Badan Pemulihan Aset Kejaksaan Agung (Kejagung) RI resmi memperkenalkan program BPA Fair 2026 sebagai upaya memperkuat pemulihan aset negara melalui mekanisme lelang yang terbuka dan akuntabel.
Kepala Pusat Penerangan Hukum Kejagung, Anang Supriatna, menyatakan kegiatan ini menjadi bagian dari komitmen transparansi dalam penegakan hukum.
“Penegakan hukum tidak hanya berhenti pada penindakan, tetapi juga harus memastikan pemulihan kerugian negara. Kegiatan ini menjadi sarana edukasi publik sekaligus menjawab berbagai persepsi yang berkembang di masyarakat,” ujarnya.
Ratusan Aset Siap Dilelang
Kepala Badan Pemulihan Aset, Kuntadi, mengungkapkan lebih dari 400 aset akan ditawarkan kepada publik dalam ajang tersebut.
Aset yang dilelang mencakup berbagai kategori, mulai dari perhiasan, tas mewah, kendaraan roda dua dan roda empat, hingga karya seni bernilai tinggi. Seluruh barang telah melalui proses pengelolaan untuk menjaga nilai ekonominya sebelum dilepas ke pasar.
“Melalui kegiatan ini, kami ingin menjawab pertanyaan masyarakat: ke mana aset hasil sitaan setelah perkara selesai. Kami membuka proses ini secara transparan agar publik dapat memahami dan turut berpartisipasi,” jelas Kuntadi.
BPA Fair 2026 dijadwalkan berlangsung pada 18 hingga 22 Mei 2026 di Gedung BPA Kejaksaan RI.

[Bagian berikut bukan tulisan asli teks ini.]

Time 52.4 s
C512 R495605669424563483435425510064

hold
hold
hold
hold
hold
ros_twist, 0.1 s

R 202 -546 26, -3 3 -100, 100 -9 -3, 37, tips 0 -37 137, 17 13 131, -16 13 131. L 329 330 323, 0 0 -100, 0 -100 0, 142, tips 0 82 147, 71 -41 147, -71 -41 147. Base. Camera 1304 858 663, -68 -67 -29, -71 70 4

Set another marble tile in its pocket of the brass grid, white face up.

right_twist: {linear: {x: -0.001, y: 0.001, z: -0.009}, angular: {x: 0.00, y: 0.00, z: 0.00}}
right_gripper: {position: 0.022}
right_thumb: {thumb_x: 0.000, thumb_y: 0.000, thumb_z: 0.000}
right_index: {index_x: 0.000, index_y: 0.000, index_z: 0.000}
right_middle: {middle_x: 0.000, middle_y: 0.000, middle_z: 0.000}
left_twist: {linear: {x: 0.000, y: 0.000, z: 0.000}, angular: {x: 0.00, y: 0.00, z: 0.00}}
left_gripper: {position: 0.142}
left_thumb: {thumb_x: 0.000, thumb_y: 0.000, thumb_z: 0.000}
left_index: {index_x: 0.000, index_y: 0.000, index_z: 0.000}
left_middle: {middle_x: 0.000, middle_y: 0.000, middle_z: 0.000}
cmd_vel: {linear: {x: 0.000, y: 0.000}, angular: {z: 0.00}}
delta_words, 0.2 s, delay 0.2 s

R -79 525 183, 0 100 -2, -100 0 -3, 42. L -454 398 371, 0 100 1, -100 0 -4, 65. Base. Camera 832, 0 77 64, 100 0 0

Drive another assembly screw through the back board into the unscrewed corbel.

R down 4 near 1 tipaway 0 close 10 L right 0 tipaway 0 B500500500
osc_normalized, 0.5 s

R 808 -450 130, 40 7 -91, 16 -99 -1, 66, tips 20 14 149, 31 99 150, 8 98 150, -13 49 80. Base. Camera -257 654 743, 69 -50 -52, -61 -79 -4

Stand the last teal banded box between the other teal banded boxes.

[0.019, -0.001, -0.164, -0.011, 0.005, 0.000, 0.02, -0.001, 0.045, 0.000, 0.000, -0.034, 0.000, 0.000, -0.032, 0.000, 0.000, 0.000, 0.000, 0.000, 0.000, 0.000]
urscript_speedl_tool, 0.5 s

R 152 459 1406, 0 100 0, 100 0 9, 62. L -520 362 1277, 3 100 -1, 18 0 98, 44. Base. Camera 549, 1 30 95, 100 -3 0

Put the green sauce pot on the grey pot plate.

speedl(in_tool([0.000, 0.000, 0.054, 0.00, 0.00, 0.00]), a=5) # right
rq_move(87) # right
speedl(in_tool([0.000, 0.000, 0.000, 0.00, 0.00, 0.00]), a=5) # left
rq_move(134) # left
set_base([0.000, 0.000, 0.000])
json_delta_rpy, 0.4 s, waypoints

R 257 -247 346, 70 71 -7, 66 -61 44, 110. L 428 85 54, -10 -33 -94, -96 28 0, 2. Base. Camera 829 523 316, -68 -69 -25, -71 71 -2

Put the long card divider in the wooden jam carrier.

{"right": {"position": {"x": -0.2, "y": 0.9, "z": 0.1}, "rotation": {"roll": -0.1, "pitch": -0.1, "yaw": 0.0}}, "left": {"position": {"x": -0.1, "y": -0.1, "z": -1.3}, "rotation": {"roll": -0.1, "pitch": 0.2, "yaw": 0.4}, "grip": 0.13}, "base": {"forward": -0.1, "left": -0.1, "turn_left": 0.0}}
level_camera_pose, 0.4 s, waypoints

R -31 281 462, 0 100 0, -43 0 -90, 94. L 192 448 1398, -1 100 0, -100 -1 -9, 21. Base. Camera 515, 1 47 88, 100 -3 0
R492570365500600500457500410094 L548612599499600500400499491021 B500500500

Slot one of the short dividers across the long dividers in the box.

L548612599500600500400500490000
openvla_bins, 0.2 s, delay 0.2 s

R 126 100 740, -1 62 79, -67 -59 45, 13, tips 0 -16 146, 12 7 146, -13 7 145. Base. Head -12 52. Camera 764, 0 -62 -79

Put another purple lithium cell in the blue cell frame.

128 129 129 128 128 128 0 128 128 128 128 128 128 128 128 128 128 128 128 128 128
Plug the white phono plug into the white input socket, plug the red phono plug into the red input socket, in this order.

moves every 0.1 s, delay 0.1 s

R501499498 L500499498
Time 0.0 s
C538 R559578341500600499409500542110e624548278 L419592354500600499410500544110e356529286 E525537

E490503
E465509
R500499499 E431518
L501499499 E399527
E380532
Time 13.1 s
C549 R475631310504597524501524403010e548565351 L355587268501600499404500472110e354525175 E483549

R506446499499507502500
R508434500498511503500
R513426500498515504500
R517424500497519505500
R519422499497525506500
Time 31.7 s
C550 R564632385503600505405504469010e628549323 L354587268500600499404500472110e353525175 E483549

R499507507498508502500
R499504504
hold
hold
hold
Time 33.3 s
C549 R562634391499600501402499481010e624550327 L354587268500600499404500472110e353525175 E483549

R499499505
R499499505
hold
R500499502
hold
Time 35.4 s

Nilai Aset Tembus Rp100 Miliar
Proses pelelangan dalam kegiatan ini akan dilakukan melalui sistem e-katalog yang dapat diakses oleh masyarakat umum. Estimasi awal menunjukkan total nilai aset yang ditawarkan mencapai lebih dari Rp100 miliar.
Sebagian besar atau sekitar 90 persen aset yang dilelang merupakan aset bergerak, sehingga memudahkan pengunjung untuk melihat langsung objek yang ditawarkan.
Selain sebagai ajang lelang, kegiatan ini juga dirancang sebagai ruang interaksi antara aparat penegak hukum dengan masyarakat, media, dan pemangku kepentingan lainnya.
“Transparansi tidak hanya soal membuka data, tetapi juga membuka ruang dialog. Kami ingin masyarakat terlibat dan menilai langsung proses yang kami jalankan,” tambah Kuntadi.